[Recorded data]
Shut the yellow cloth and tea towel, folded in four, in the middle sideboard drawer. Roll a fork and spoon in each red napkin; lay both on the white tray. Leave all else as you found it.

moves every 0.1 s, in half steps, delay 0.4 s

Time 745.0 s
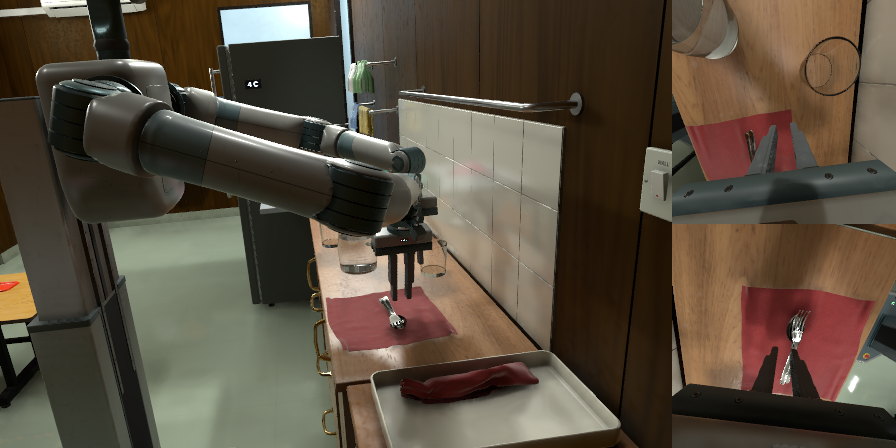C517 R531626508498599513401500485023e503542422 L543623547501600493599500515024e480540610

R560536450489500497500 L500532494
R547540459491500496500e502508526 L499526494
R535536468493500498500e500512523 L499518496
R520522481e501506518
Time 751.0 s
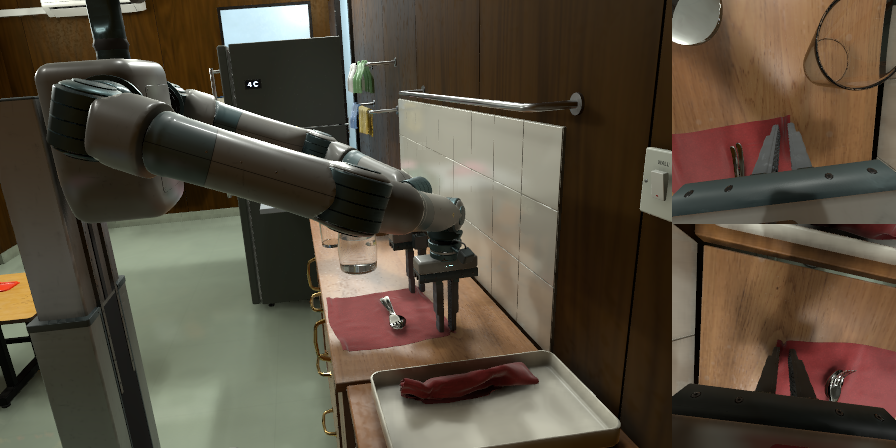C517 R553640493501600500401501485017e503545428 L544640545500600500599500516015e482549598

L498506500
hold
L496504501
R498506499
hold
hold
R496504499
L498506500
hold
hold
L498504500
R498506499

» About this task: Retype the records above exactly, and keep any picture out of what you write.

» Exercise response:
Shut the yellow cloth and tea towel, folded in four, in the middle sideboard drawer. Roll a fork and spoon in each red napkin; lay both on the white tray. Leave all else as you found it.

moves every 0.1 s, in half steps, delay 0.4 s

Time 745.0 s
C517 R531626508498599513401500485023e503542422 L543623547501600493599500515024e480540610

R560536450489500497500 L500532494
R547540459491500496500e502508526 L499526494
R535536468493500498500e500512523 L499518496
R520522481e501506518
Time 751.0 s
C517 R553640493501600500401501485017e503545428 L544640545500600500599500516015e482549598

L498506500
hold
L496504501
R498506499
hold
hold
R496504499
L498506500
hold
hold
L498504500
R498506499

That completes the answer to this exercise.